To assess the potential role of 18F-Fluorodeoxiglucose (FDG) Positron Emission Tomography (PET)/Computed Tomography (CT) in characterizing indeterminate lung nodules detected at CT scan in patients previously treated for a breast cancer (BC).

MATERIALS AND METHODS

Twenty-nine consecutive BC patients (28 females, mean age 65 ± 12 years) with evidence of indeterminate lung nodules at contrast-enhanced CT (CECT) scan (lesions with axial diameter ≥8 mm) were retrospectively analysed: all patients underwent 18F-FDG PET/CT within a mean 2 ± 1 months from CECT imaging. PET/CT was considered positive in the presence of abnormal FDG uptake in the pulmonary nodules and/or in other organs. The nature of lung nodules was defined at histopathology and/or imaging follow-up.

RESULTS

Fourteen (48%) patients showed negative and 15 (52%) positive PET/CT scan in the lungs: of these 15 patients, 7 (47%) had pathologic FDG-uptake in lungs only, whereas 8 (53%) showed abnormal FDG-uptake also in sites different from lungs. At histology and/or imaging follow-up, five (17%) patients were considered positive for BC lung metastases while in seven (24%) a second cancer was diagnosed.
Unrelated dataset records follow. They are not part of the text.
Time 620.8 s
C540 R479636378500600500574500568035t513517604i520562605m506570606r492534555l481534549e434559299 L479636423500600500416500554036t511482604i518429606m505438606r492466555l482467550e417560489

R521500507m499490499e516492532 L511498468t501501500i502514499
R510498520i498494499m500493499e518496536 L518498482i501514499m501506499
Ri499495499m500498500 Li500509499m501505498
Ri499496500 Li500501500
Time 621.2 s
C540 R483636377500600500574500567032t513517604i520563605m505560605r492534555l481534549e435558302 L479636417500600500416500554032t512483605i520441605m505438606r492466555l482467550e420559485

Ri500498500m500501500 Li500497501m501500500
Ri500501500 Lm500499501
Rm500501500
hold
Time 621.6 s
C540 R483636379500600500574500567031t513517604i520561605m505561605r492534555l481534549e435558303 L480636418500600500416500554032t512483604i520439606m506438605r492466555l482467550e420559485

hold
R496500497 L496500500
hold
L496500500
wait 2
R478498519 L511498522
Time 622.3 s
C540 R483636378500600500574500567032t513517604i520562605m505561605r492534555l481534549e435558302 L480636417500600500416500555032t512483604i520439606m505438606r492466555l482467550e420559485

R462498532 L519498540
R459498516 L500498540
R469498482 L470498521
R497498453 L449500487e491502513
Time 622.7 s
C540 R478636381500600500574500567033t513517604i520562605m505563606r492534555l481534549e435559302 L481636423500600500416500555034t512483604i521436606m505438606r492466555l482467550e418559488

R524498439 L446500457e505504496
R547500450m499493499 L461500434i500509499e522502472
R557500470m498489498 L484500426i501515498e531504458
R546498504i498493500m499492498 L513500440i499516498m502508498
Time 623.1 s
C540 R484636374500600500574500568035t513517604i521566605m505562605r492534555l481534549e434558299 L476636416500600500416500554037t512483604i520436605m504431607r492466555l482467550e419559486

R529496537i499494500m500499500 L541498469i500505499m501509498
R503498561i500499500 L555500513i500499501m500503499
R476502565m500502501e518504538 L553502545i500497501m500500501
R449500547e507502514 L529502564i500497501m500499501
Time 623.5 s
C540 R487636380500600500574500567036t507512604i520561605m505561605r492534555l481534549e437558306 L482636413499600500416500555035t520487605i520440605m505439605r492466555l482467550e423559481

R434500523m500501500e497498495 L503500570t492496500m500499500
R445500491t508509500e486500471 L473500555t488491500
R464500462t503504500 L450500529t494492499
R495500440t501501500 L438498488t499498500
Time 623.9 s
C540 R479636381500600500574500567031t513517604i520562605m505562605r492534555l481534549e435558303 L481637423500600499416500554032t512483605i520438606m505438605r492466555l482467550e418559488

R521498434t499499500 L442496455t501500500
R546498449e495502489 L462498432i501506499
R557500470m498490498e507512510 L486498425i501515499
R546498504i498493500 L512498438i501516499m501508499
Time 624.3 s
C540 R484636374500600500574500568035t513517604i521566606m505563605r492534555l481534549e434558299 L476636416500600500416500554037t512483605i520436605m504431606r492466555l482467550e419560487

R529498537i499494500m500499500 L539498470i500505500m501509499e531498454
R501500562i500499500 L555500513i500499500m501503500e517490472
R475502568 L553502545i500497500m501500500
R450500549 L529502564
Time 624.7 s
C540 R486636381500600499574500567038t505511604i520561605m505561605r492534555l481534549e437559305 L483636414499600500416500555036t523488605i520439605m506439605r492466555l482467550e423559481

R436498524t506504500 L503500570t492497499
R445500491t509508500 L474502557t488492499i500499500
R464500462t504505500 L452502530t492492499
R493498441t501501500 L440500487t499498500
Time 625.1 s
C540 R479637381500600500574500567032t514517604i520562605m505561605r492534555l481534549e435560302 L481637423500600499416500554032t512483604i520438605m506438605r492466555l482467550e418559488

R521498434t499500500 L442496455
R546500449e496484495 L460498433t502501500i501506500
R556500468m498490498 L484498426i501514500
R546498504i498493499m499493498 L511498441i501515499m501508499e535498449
In this subset of patients, the sensitivity and specificity for FDG PET/CT in revealing lung lesions were 17% and 100%, respectively, for nodules <8 mm in diameter, and 77% and 85%, respectively, for nodules with diameter ≥8 mm. The therapeutic planning was changed to surgery in seven patients, chemotherapy in one patient and continued hormonal therapy in five. The inclusion of PET/CT in the diagnostic algorithm of the evaluated patients helped avoid unnecessary over-treatment in 12 of 29 patients.

CONCLUSION

FDG PET/CT appears useful in characterizing indeterminate lung nodules found at CECT scan in BC patients, with a sensitivity that is proportional to nodule size. In addition, PET/CT helped in avoiding over-treatment in a significant proportion of patients.

摘要

目的

评估18F-氟脱氧葡萄糖(FDG)正电子发射断层扫描(PET)/计算机断层扫描(CT)在鉴别先前接受过乳腺癌(BC)治疗的患者CT扫描发现的肺结节性质方面的潜在作用。

材料与方法

回顾性分析29例连续的BC患者(28例女性,平均年龄65±12岁),这些患者在增强CT(CECT)扫描中发现有不确定的肺结节(轴向直径≥8mm的病变):所有患者在CECT成像后平均2±1个月内接受了18F-FDG PET/CT检查。若肺结节和/或其他器官存在异常FDG摄取,则PET/CT被视为阳性。肺结节的性质通过组织病理学和/或影像学随访确定。

结果

14例(48%)患者的肺部PET/CT扫描为阴性,15例(52%)为阳性:在这15例患者中,7例(47%)仅肺部有病理性FDG摄取,而8例(53%)在肺部以外的部位也显示有异常FDG摄取。在组织学和/或影像学随访中,5例(17%)患者被认为BC肺转移呈阳性,7例(24%)被诊断为第二种癌症。在该组患者中,对于直径<8mm的结节,FDG PET/CT显示肺部病变的敏感性和特异性分别为17%和100%,对于直径≥8mm的结节,敏感性和特异性分别为77%和85%。7例患者的治疗方案改为手术,1例患者改为化疗,5例患者继续接受激素治疗。在评估患者的诊断算法中纳入PET/CT有助于避免29例患者中的12例进行不必要的过度治疗。

结论

FDG PET/CT似乎有助于鉴别BC患者CECT扫描发现的不确定肺结节的性质,其敏感性与结节大小成正比。此外,PET/CT有助于在相当一部分患者中避免过度治疗。